После кино они поехали поужинать.

— Хороший ресторанчик есть на Саммер-стрит. Называется «У Кристи», — предложил Клайв. — Там великолепный салат-бар, омары, огромные креветки и самые лучшие десерты в городе. Ну как?

— С удовольствием, я бывала там. Только есть одна проблема. Туда часто приходит мой бывший друг. Мы расстались в ссоре, и мне будет неловко с ним встретиться. Ты не возражаешь, если я выберу какое-нибудь место, где мы не увидим ни его, ни толпу его друзей?

— Не возражаю. Говори, куда ехать.

На ресторане в нескольких милях от города мигающие лампочки высвечивали вывеску «У Бобби — бар и гриль».

— Вот, — сказала Роксанна, — «У Бобби». Здесь нам будет спокойно. Бифштексы у них отличные, в смысле, если ты любишь бифштексы.

— Да, конечно. Просто я хотел сводить тебя в какое-нибудь более… более роскошное место, что ли, чем это.

— Я понимаю, что внешне оно не очень, но ведь главное — еда, правда? И компания, — добавила она с теплой Улыбкой.

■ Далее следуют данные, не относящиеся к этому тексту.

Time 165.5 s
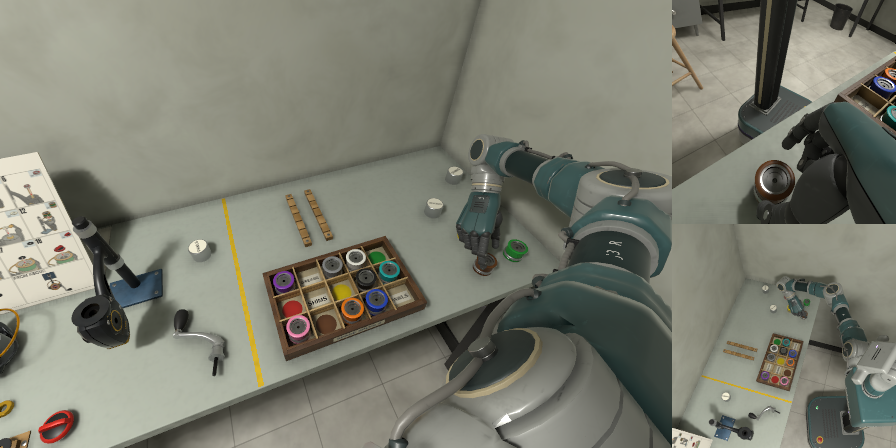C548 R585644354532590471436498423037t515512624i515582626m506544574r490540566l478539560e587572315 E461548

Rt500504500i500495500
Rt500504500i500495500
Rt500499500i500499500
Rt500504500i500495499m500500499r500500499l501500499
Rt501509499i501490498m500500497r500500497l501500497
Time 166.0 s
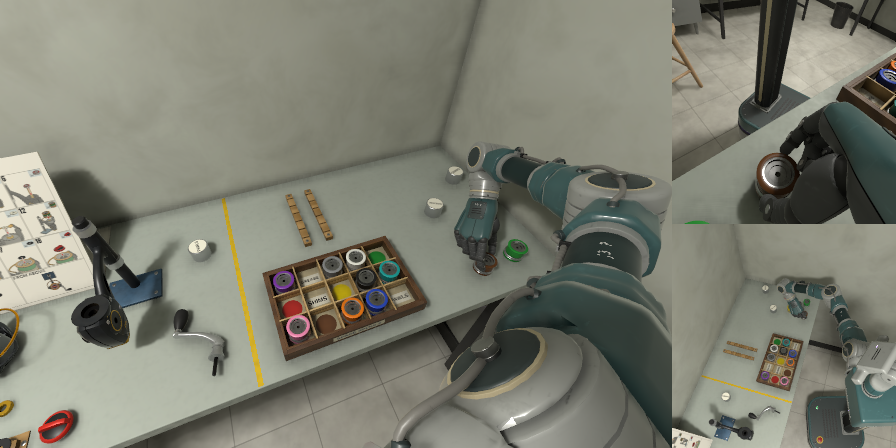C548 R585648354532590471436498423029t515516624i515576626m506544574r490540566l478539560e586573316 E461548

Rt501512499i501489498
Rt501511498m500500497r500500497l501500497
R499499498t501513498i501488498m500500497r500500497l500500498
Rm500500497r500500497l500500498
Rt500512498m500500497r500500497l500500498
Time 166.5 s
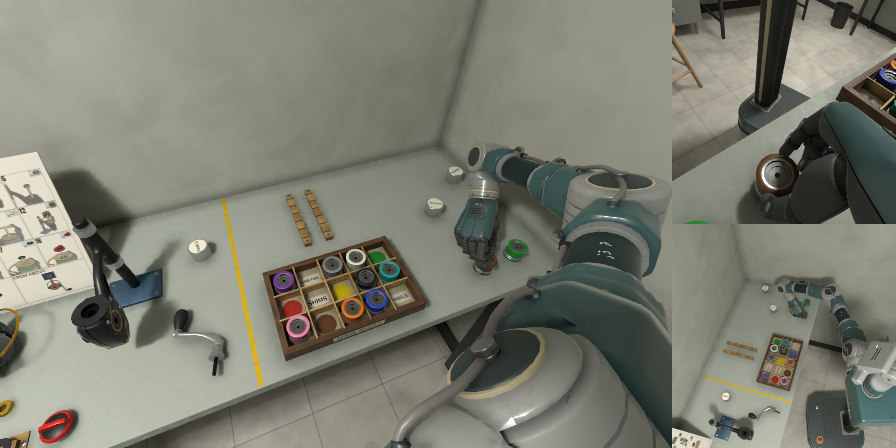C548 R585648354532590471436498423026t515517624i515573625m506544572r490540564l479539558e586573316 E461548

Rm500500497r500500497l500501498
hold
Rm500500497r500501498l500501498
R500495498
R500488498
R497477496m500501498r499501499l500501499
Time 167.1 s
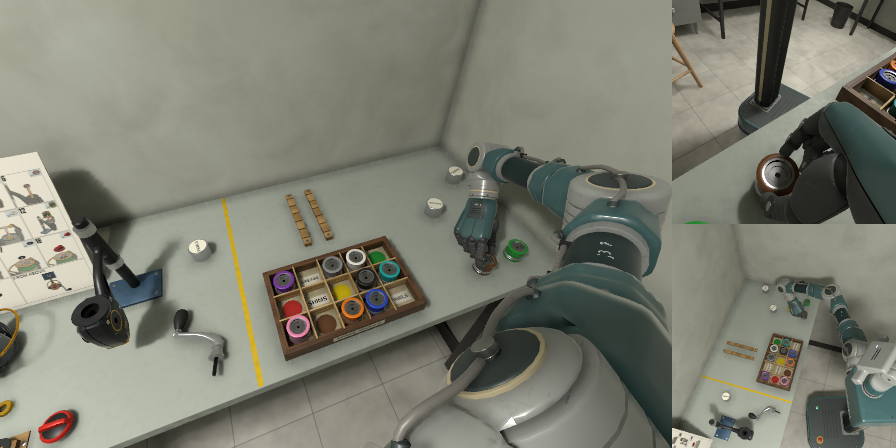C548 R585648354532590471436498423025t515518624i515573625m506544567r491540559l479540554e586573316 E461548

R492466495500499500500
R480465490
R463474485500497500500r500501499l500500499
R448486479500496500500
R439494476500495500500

Из своего кабинета, устроившись подальше от грохота оркестрика, состоявшего из трех музыкантов, Роксанна и Клайв наблюдали за танцующей молодежью — девушки в топах и джинсах, парни в рубашках, без пиджаков.

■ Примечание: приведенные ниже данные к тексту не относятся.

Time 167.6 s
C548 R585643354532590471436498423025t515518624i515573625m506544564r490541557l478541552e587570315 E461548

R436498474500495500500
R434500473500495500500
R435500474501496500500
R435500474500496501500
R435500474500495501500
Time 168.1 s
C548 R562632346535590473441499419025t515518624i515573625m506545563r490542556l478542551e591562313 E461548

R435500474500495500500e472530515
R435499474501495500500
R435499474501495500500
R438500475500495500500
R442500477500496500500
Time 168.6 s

— Сюда приходят служащие, — пояснила Роксанна. — Тебе, наверное, здесь не нравится?

— Почему же? Это даже интересно.

— Просто ты — Грей и все такое. Я вдруг подумала, что не нужно было тебя сюда привозить. Ты не привык к таким местам, а я привыкла. Я — служащая.

— Ты не знаешь меня, Роксанна. Что это значит: «ты — Грей»? Это значит, что у меня больше денег, чем у этих людей, но моей заслуги в том нет. Я просто изловчился и выбрал нужных деда с бабкой. — Он засмеялся. — Нет, прадеда и прабабку.

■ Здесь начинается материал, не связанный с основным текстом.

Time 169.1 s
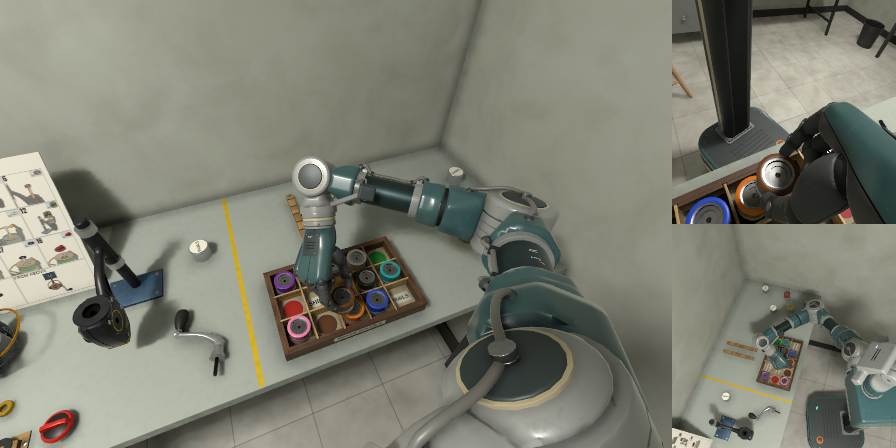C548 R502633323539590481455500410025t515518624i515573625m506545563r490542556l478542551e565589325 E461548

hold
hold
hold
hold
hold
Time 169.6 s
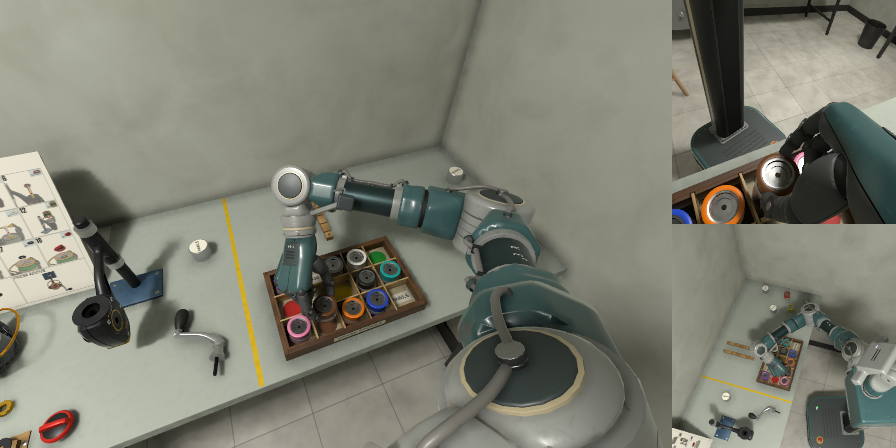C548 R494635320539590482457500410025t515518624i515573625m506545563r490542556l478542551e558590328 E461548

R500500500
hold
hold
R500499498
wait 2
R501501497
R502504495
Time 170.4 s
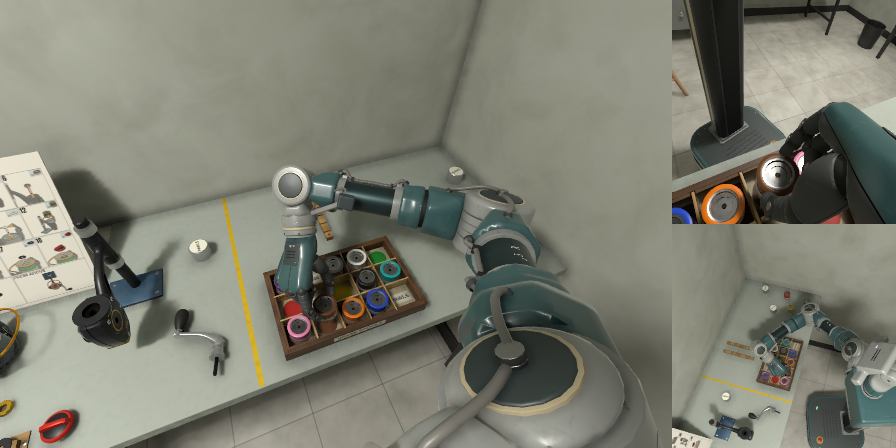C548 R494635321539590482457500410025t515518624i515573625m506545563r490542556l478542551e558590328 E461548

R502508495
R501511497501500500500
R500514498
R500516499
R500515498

— Именно это мне в тебе и нравится, Клайв. Твоя честность. Ты открытый и искренний.

— И в тебе мне тоже это нравится, помимо прочего.

В зале ресторана и в кабинете царил полумрак, но он не; мог скрыть блеска глаз и улыбки Роксанны, сверкания кулона из горного хрусталя, лежавшего как раз над ложбинкой между округлых грудей девушки, над вырезом красной атласной блузки. Пахнуло сильным цветочным ароматом.

— Мне нравятся твои духи, — сказал Клайв.

— Правда? Французские. Я себя побаловала. Люблю духи. Чувствую себя счастливой, когда подушусь.

— Могу представить, что ты чувствуешь себя счастливой большую часть времени.

Роксанна наклонилась к нему, кулон качнулся вперед, чуть приоткрылась соблазнительная ложбинка.

— Да? И почему ты так думаешь?

— В тебе все об этом говорит. То, как ты восприняла верховую езду, например. Сразу ее полюбила.

— Да, верно. Когда скачешь и ветер бьет в лицо, чувствуешь себя такой свободной! Как чудесно, должно быть, иметь свою собственную лошадь, каждый раз скакать на одной и той же. Думаю, что всадник и лошадь близко узнают друг друга, как друзья.

— Это так, — серьезно подтвердил Клайв. — Может, когда-нибудь у тебя будет своя лошадь.

— Надеюсь. Как бифштекс?

— Вкусно. В самый раз.

— А картофель? Не жирный?

— Нет-нет, все чудесно.

— Я рада, потому что чувствую себя ответственной за то, что притащила тебя сюда. Мне было бы очень грустно, если бы я испортила тебе вечер.

— Испортила? Да я прекрасно провожу время, Роксанна. Знаешь, у меня такое ощущение, что я видел тебя раньше. Не могу вспомнить, где и когда, но у меня хорошая память на лица, и, разумеется, такое лицо, как твое, мужчины запоминают. Мы когда-нибудь встречались?

— Я не помню. Но все равно спасибо, Клайв. Ты очень любезен.

Медленный танец сменился зажигательным ритмом, и Роксанна бросила взгляд на танцующих.

— Ты только посмотри вон на ту пару! Как они танцуют! Хотела бы я уметь так же. Люблю танцевать, — сказала она, притопывая ногой.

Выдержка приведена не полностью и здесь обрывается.